Table of Contents
Renewing the Azure DevOps Service Connection key
You know that when something goes wrong, everything seems to go wrong? …Configuration issue is preventing authentication Azure DevOps…
I had one of those days last week.
We were in consultation and I knew there would be a rollout of a new customer. I got a call that the rollout was not working and that a secret had expired.
Original exception: AADSTS7000222: The provided client secret keys for app ‘***’ are expired.
I immediately assumed that this is a secret from an Azure AD application registration, but we do not use secrets, but certificates, so ‘what are you talking about?’ and yet the error message states that a secret has expired.
And then I see this message below:
Initializing Az module failed: There was an error with the service principal used for the deployment.
Wait a minute, we don’t do anything with the Azure module for the modern workplace? That’s what I thought anyway?
Let’s fix ‘The provided client secret keys for app ‘***’ are expired’
It doesn’t go wrong in the customer environment, but it goes wrong in your own Azure DevOps / Active Directory environment. For me at least…

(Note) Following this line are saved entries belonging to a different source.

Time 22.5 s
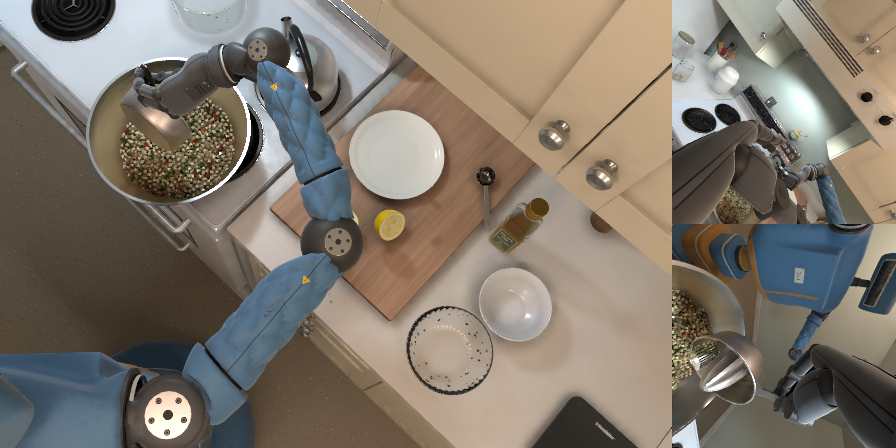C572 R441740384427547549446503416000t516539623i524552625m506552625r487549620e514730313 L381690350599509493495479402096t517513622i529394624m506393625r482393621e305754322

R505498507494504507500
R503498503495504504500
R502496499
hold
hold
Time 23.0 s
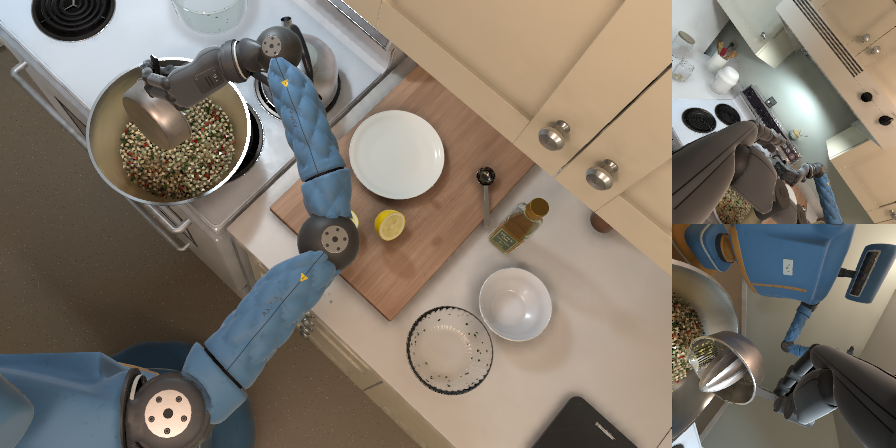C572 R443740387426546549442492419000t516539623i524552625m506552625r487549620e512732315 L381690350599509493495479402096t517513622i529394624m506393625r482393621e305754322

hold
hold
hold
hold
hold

We use a CI/CD pipeline in Azure DevOps for onboarding a new customer. To be able to use powerShell scripts in the pipeline you have several ‘Tasks’.
When you select the Azure PowerShell task you must choose an Azure Subscription.

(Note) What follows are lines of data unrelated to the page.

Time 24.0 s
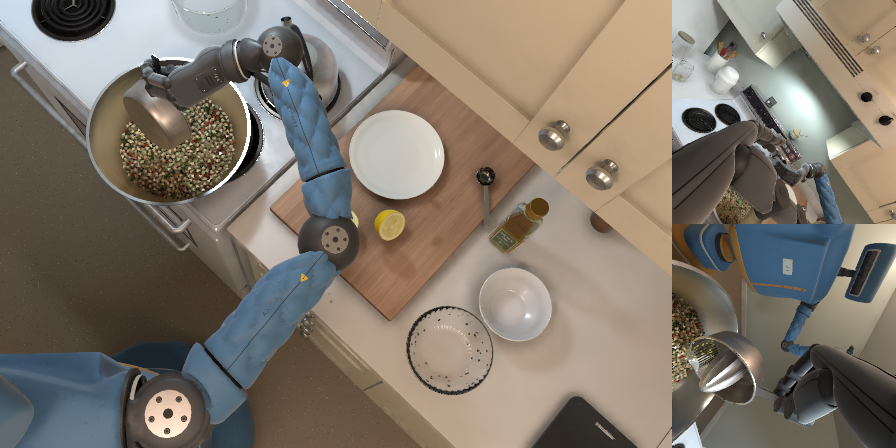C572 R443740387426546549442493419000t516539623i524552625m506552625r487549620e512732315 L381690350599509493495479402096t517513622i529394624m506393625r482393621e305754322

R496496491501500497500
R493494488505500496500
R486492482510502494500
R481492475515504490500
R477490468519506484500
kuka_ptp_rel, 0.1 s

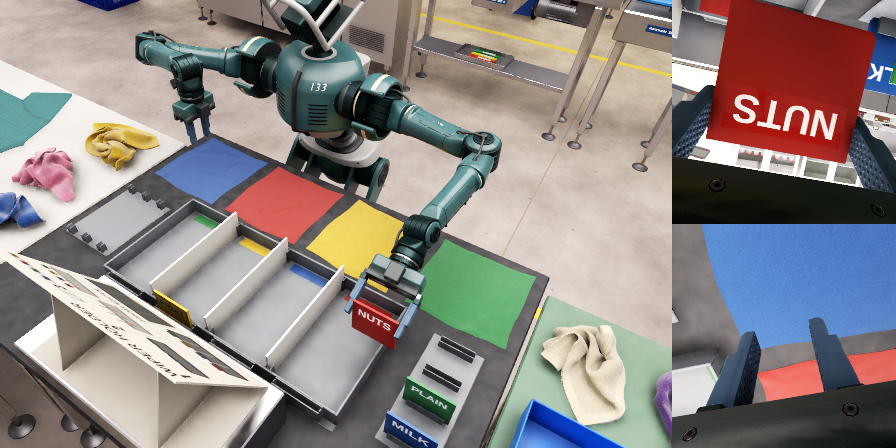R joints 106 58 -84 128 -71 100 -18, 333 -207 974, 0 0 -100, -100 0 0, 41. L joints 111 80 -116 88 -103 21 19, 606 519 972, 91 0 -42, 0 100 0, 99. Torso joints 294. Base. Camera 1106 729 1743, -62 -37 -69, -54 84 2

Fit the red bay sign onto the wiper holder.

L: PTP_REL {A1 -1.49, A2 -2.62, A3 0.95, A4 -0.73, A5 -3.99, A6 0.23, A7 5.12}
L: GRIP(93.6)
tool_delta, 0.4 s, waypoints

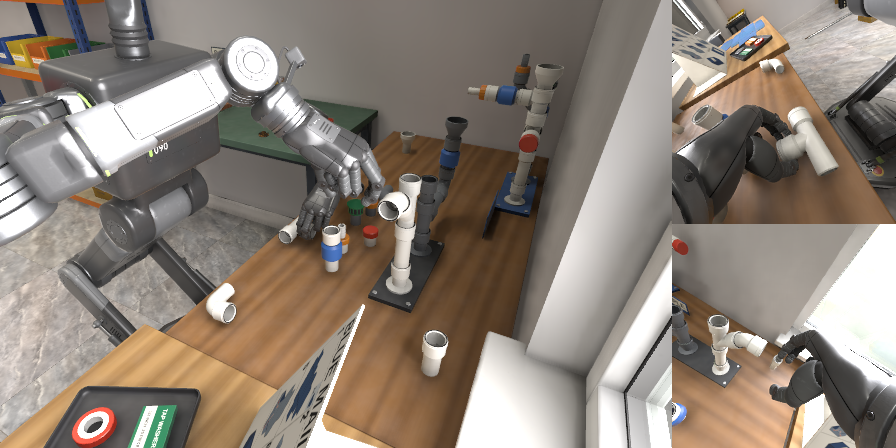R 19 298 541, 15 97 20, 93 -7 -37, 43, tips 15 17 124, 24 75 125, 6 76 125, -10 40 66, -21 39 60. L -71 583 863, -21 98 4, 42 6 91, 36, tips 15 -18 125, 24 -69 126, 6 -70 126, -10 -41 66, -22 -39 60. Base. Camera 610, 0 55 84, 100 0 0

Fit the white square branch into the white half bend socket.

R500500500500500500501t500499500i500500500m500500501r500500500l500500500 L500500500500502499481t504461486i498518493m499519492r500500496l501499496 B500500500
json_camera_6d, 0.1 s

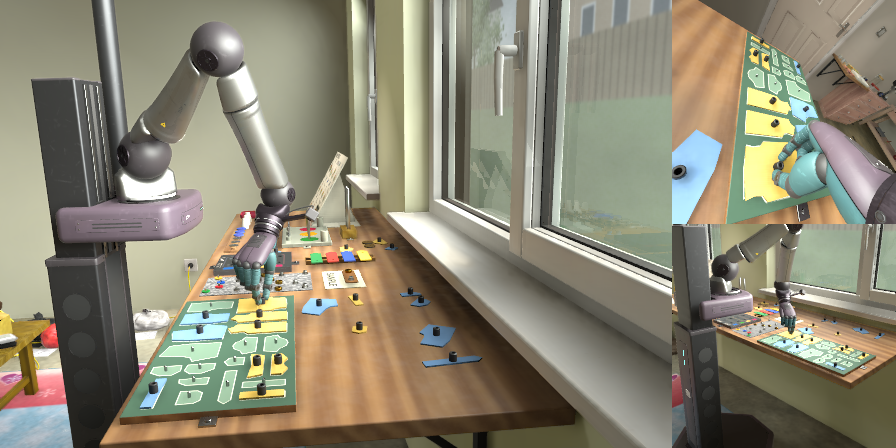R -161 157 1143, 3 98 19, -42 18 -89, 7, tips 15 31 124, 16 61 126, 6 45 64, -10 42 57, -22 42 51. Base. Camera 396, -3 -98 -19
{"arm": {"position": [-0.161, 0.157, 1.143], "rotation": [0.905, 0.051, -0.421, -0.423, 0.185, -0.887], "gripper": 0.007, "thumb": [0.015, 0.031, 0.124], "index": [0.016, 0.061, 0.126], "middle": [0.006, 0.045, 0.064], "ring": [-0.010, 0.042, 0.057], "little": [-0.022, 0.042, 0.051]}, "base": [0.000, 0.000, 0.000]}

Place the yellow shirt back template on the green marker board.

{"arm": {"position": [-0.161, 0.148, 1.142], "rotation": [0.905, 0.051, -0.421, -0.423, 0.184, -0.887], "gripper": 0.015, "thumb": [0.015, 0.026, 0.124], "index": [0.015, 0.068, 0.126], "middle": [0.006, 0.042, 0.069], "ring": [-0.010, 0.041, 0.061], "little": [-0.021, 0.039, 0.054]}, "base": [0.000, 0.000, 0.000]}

The Azure Subscription is an Azure AD application registration in the backend.
So I assumed by default that this was a Managed Identity…
You can see this when editing a pipeline:

And after you implement it in the Yaml pipeline it looks like this:
- task: AzurePowerShell@5
inputs:
azureSubscription: 'XXXXXXXXX'
ScriptType: 'FilePath'
ScriptPath: 'C:\temp\test.ps1'
azurePowerShellVersion: 'LatestVersion'
pwsh: true
As you can see, the task is an AzurePowerShell@5 task and the Service Principal is listed as AzureSubscription, in my code this is XXXXX.
You may not see the PowerShell@5, but you are using another task that uses the AzureSubscription.
So search for AzureSubscription in your pipeline.
Now that we know this is the culprit, we can look for the AzureSubscription aka Service Principal in Azure DevOps.
Go to Project Settings > Service Connections and select the Service Connection you are using in the pipeline.

Click on manage Service Principal and refresh the secret with these steps.
Renewing is not enough. Also store the secret in the Service connection in Azure DevOps.
Click on Edit in the upper-right corner and update the Service principal key.

FIX: Configuration issue is preventing authentication Azure DevOps, ‘The provided client secret keys for app ‘***’ are expired’
I post the full error messages so that when people search for it they end up on my blog.
##[error]ClientSecretCredential authentication failed: A configuration issue is preventing authentication - check the error message from the server for details. You can modify the configuration in the application registration portal. See https://aka.ms/msal-net-invalid-client for details. Original exception: AADSTS7000222: The provided client secret keys for app '***' are expired. Visit the Azure portal to create new keys for your app: https://aka.ms/NewClientSecret, or consider using certificate credentials for added security: https://aka.ms/certCreds.
##[error]Initializing Az module failed: For troubleshooting, refer: https://aka.ms/azurepowershelltroubleshooting
##[error]There was an error with the service principal used for the deployment.